Cios w działalność karteli

Poszkodowany przez firmy, które zawarły niedozwolone porozumienie na rynku, będzie mógł dochodzić od nich odszkodowania.

Cios w działalność karteli
Źródło zdjęć: © rp.pl | rp.pl

12.12.2014 | aktual.: 17.12.2014 10:58

Nie będzie miało znaczenia to, czy ktoś poniósł stratę w wyniku bezpośredniego korzystania z usług lub produktów firm, które porozumiały się co do cen. Odszkodowania będzie mógł dochodzić każdy, kto poniósł stratę, np. kupił coś po zawyżonych cenach od firmy nieuczestniczącej w niedozwolonym porozumieniu. Tak się stanie, jeżeli działalność kartelu będzie miała wpływ także na zachowania innych przedsiębiorców, którzy widząc tendencje na rynku, również podnosili ceny.

Rozwiązania takie wprowadza dyrektywa określająca zasady dochodzenia roszczeń odszkodowawczych z tytułu naruszenia prawa konkurencji. Jest już opublikowana w Dzienniku Urzędowym Unii Europejskiej. Państwa członkowskie mają ją wprowadzić do 27 grudnia 2016 r.

Joanna Affre, adwokat z kancelarii Affre i Wspólnicy, zaznacza, że regulacje te mają zniechęcać przedsiębiorców do zawierania zakazanych porozumień ograniczających konkurencję. A poszkodowanych mają zachęcać do ujawniania informacji o kartelach.

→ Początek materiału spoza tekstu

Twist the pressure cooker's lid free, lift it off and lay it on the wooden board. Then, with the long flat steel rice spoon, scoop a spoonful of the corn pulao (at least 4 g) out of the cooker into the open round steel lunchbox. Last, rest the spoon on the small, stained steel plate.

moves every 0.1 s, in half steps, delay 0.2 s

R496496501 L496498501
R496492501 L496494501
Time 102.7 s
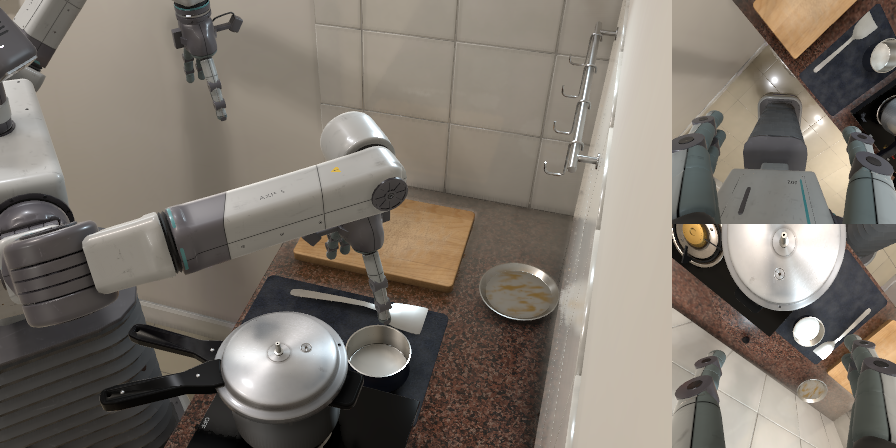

5 lat wyniesie termin przedawnienia roszczeń wobec uczestników karteli

- Dochodzenie roszczeń będzie łatwiejsze dzięki wprowadzeniu domniemania, że istnienie kartelu oznacza wyrządzenie szkody - dodaje adwokat. Zaznacza, że poszkodowani będą mogli się domagać pełnego odszkodowania, czyli wyrównania faktycznej straty, utraconych korzyści oraz odsetek.

Wspólne konsekwencje

Uczestnicy karteli za szkody spowodowane swoim działaniem będą odpowiadać solidarnie. A to oznacza, że np. poszkodowany kontrahent będzie mógł skierować roszczenia do wszystkich uczestników kartelu lub do dowolnego z nich, a nie tylko do tego, z którym bezpośrednio współpracował.

- Zaspokojenie roszczeń poszkodowanego przez któregokolwiek z uczestników kartelu zwolni pozostałych z odpowiedzialności - mówi Małgorzata Szwaj, radca prawny z kancelarii Linklaters.

250 osób maksymalnie może zatrudniać uczestnik kartelu, by odpowiadać tylko wobec swoich kontrahentów

Będą jednak sytuacje wyjątkowe, gdy solidarna odpowiedzialność nie będzie miała zastosowania.

- Podmiot zwolniony z kary przez organ ochrony konkurencji w programie łagodzenia kar będzie odpowiedzialny wobec swoich nabywców lub dostawców bezpośrednich i pośrednich. Taka ograniczona odpowiedzialność będzie stosowana również w wypadku małych i średnich przedsiębiorstw - wyjaśnia Małgorzata Szwaj.

Dowody w sądzie

Przedsiębiorca, który sam nie uczestniczył w niedozwolonym porozumieniu, w praktyce ma trudności z zebraniem dowodów, które pozwolą mu uzyskać odszkodowanie. Dyrektywa to ułatwi. Sądy będą mogły zażądać od członków kartelu ujawnienia określonych dowodów.

- Powód domagający się ujawnienia dokumentów będzie zobowiązany do uprawdopodobnienia swojego roszczenia poprzez wskazanie faktów i dowodów, których znajomości można od niego racjonalnie oczekiwać. Ponadto dokumenty, o których ujawnienie występuje, powinny być wskazane tak precyzyjnie, jak to tylko możliwe - mówi ekspertka. Zwraca uwagę na istotną rolę sądów, które nie powinny pozwolić, by przepisy te stały się narzędziem do pozyskiwania informacji stanowiących tajemnicę innego przedsiębiorstwa. Mają zatem sprawdzać, czy w dokumentach nie ma poufnych informacji, które nie powinny być ujawnione.

Sądy będą mogły żądać dokumentów nie tylko od pozwanych firm, ale także np. od Urzędu Ochrony Konkurencji i Konsumentów, który prowadził postępowanie przeciwko danemu przedsiębiorcy. Z tym że informacje zebrane przez UOKiK będą mogły zostać przekazane na żądanie sądu, jeśli zostało zakończone dane postępowanie. Ponadto sądy nie będą mogły żądać ujawnienia oświadczeń przedsiębiorców objętych programem łagodzenia kar, gdy firma ujawniła przed UOKiK szczegóły działalności kartelu. Dowodami przed sądem nie będą też propozycje ugodowe.